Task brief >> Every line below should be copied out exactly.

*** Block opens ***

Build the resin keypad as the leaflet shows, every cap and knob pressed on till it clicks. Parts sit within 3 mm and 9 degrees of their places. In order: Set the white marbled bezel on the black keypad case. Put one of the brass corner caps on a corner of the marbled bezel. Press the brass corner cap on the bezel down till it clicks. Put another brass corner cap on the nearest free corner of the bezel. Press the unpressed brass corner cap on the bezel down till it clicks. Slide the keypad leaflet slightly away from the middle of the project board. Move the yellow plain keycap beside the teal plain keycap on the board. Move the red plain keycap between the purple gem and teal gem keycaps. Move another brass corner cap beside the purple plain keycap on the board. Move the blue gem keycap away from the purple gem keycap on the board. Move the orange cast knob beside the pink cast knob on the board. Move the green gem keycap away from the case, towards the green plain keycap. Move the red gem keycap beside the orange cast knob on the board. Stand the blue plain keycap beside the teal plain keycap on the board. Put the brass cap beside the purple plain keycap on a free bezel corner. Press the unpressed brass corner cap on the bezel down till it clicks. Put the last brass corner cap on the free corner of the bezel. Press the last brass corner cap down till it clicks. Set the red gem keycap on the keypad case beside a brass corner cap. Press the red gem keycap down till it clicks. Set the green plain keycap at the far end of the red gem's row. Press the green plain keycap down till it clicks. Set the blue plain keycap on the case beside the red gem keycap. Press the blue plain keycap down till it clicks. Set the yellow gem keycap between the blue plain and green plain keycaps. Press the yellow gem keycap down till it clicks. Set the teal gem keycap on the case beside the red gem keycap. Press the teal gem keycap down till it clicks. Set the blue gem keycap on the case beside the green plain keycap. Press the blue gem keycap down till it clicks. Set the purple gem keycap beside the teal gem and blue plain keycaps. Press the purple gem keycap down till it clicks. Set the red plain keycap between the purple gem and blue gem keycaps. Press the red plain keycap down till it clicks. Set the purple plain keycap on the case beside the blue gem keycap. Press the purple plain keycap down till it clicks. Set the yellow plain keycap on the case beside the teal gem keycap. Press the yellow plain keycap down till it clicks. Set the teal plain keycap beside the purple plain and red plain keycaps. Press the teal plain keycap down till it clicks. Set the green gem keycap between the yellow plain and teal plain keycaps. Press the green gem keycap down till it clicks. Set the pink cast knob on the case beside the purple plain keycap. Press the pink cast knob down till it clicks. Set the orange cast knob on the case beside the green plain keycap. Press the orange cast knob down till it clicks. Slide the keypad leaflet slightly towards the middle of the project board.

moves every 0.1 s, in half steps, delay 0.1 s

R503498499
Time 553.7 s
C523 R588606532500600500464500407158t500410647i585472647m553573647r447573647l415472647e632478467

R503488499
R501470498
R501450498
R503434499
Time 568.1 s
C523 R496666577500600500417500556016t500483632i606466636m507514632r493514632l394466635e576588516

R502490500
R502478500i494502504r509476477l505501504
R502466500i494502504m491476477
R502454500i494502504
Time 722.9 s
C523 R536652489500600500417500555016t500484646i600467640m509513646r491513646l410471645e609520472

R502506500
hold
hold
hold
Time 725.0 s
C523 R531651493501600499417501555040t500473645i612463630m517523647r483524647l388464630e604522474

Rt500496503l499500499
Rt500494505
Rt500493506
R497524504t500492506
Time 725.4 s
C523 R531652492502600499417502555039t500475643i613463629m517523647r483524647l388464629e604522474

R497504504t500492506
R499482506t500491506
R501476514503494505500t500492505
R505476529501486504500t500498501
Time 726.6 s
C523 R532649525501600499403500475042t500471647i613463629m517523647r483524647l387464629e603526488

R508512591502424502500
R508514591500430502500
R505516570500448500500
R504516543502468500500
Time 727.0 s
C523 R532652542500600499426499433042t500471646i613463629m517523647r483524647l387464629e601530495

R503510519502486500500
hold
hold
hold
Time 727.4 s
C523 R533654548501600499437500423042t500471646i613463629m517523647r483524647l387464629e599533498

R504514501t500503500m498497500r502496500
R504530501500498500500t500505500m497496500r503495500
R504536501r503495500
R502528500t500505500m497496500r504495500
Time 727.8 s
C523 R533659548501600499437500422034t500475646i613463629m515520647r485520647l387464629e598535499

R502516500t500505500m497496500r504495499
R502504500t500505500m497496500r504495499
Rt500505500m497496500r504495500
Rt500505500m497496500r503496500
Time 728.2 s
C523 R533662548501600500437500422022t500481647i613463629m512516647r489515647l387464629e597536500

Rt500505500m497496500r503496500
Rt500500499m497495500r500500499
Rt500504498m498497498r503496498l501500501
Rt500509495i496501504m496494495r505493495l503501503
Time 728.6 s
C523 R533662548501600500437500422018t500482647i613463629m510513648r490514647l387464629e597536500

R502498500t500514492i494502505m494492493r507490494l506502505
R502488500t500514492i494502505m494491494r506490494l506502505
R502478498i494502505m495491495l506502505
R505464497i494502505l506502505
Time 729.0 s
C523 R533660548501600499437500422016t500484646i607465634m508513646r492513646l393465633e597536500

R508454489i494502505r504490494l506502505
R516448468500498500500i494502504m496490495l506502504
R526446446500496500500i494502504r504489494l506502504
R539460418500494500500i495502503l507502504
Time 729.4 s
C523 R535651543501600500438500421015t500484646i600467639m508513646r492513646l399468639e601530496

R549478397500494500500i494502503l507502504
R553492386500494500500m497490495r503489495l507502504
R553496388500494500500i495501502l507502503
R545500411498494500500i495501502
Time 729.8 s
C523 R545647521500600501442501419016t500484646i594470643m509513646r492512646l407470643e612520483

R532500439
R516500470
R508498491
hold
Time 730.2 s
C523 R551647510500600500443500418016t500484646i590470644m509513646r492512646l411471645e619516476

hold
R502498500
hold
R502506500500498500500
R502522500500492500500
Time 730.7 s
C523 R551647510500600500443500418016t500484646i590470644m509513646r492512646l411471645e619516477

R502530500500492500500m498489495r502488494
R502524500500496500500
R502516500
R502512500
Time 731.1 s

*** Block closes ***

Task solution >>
Build the resin keypad as the leaflet shows, every cap and knob pressed on till it clicks. Parts sit within 3 mm and 9 degrees of their places. In order: Set the white marbled bezel on the black keypad case. Put one of the brass corner caps on a corner of the marbled bezel. Press the brass corner cap on the bezel down till it clicks. Put another brass corner cap on the nearest free corner of the bezel. Press the unpressed brass corner cap on the bezel down till it clicks. Slide the keypad leaflet slightly away from the middle of the project board. Move the yellow plain keycap beside the teal plain keycap on the board. Move the red plain keycap between the purple gem and teal gem keycaps. Move another brass corner cap beside the purple plain keycap on the board. Move the blue gem keycap away from the purple gem keycap on the board. Move the orange cast knob beside the pink cast knob on the board. Move the green gem keycap away from the case, towards the green plain keycap. Move the red gem keycap beside the orange cast knob on the board. Stand the blue plain keycap beside the teal plain keycap on the board. Put the brass cap beside the purple plain keycap on a free bezel corner. Press the unpressed brass corner cap on the bezel down till it clicks. Put the last brass corner cap on the free corner of the bezel. Press the last brass corner cap down till it clicks. Set the red gem keycap on the keypad case beside a brass corner cap. Press the red gem keycap down till it clicks. Set the green plain keycap at the far end of the red gem's row. Press the green plain keycap down till it clicks. Set the blue plain keycap on the case beside the red gem keycap. Press the blue plain keycap down till it clicks. Set the yellow gem keycap between the blue plain and green plain keycaps. Press the yellow gem keycap down till it clicks. Set the teal gem keycap on the case beside the red gem keycap. Press the teal gem keycap down till it clicks. Set the blue gem keycap on the case beside the green plain keycap. Press the blue gem keycap down till it clicks. Set the purple gem keycap beside the teal gem and blue plain keycaps. Press the purple gem keycap down till it clicks. Set the red plain keycap between the purple gem and blue gem keycaps. Press the red plain keycap down till it clicks. Set the purple plain keycap on the case beside the blue gem keycap. Press the purple plain keycap down till it clicks. Set the yellow plain keycap on the case beside the teal gem keycap. Press the yellow plain keycap down till it clicks. Set the teal plain keycap beside the purple plain and red plain keycaps. Press the teal plain keycap down till it clicks. Set the green gem keycap between the yellow plain and teal plain keycaps. Press the green gem keycap down till it clicks. Set the pink cast knob on the case beside the purple plain keycap. Press the pink cast knob down till it clicks. Set the orange cast knob on the case beside the green plain keycap. Press the orange cast knob down till it clicks. Slide the keypad leaflet slightly towards the middle of the project board.

moves every 0.1 s, in half steps, delay 0.1 s

R503498499
Time 553.7 s
C523 R588606532500600500464500407158t500410647i585472647m553573647r447573647l415472647e632478467

R503488499
R501470498
R501450498
R503434499
Time 568.1 s
C523 R496666577500600500417500556016t500483632i606466636m507514632r493514632l394466635e576588516

R502490500
R502478500i494502504r509476477l505501504
R502466500i494502504m491476477
R502454500i494502504
Time 722.9 s
C523 R536652489500600500417500555016t500484646i600467640m509513646r491513646l410471645e609520472

R502506500
hold
hold
hold
Time 725.0 s
C523 R531651493501600499417501555040t500473645i612463630m517523647r483524647l388464630e604522474

Rt500496503l499500499
Rt500494505
Rt500493506
R497524504t500492506
Time 725.4 s
C523 R531652492502600499417502555039t500475643i613463629m517523647r483524647l388464629e604522474

R497504504t500492506
R499482506t500491506
R501476514503494505500t500492505
R505476529501486504500t500498501
Time 726.6 s
C523 R532649525501600499403500475042t500471647i613463629m517523647r483524647l387464629e603526488

R508512591502424502500
R508514591500430502500
R505516570500448500500
R504516543502468500500
Time 727.0 s
C523 R532652542500600499426499433042t500471646i613463629m517523647r483524647l387464629e601530495

R503510519502486500500
hold
hold
hold
Time 727.4 s
C523 R533654548501600499437500423042t500471646i613463629m517523647r483524647l387464629e599533498

R504514501t500503500m498497500r502496500
R504530501500498500500t500505500m497496500r503495500
R504536501r503495500
R502528500t500505500m497496500r504495500
Time 727.8 s
C523 R533659548501600499437500422034t500475646i613463629m515520647r485520647l387464629e598535499

R502516500t500505500m497496500r504495499
R502504500t500505500m497496500r504495499
Rt500505500m497496500r504495500
Rt500505500m497496500r503496500
Time 728.2 s
C523 R533662548501600500437500422022t500481647i613463629m512516647r489515647l387464629e597536500

Rt500505500m497496500r503496500
Rt500500499m497495500r500500499
Rt500504498m498497498r503496498l501500501
Rt500509495i496501504m496494495r505493495l503501503
Time 728.6 s
C523 R533662548501600500437500422018t500482647i613463629m510513648r490514647l387464629e597536500

R502498500t500514492i494502505m494492493r507490494l506502505
R502488500t500514492i494502505m494491494r506490494l506502505
R502478498i494502505m495491495l506502505
R505464497i494502505l506502505
Time 729.0 s
C523 R533660548501600499437500422016t500484646i607465634m508513646r492513646l393465633e597536500

R508454489i494502505r504490494l506502505
R516448468500498500500i494502504m496490495l506502504
R526446446500496500500i494502504r504489494l506502504
R539460418500494500500i495502503l507502504
Time 729.4 s
C523 R535651543501600500438500421015t500484646i600467639m508513646r492513646l399468639e601530496

R549478397500494500500i494502503l507502504
R553492386500494500500m497490495r503489495l507502504
R553496388500494500500i495501502l507502503
R545500411498494500500i495501502
Time 729.8 s
C523 R545647521500600501442501419016t500484646i594470643m509513646r492512646l407470643e612520483

R532500439
R516500470
R508498491
hold
Time 730.2 s
C523 R551647510500600500443500418016t500484646i590470644m509513646r492512646l411471645e619516476

hold
R502498500
hold
R502506500500498500500
R502522500500492500500
Time 730.7 s
C523 R551647510500600500443500418016t500484646i590470644m509513646r492512646l411471645e619516477

R502530500500492500500m498489495r502488494
R502524500500496500500
R502516500
R502512500
Time 731.1 s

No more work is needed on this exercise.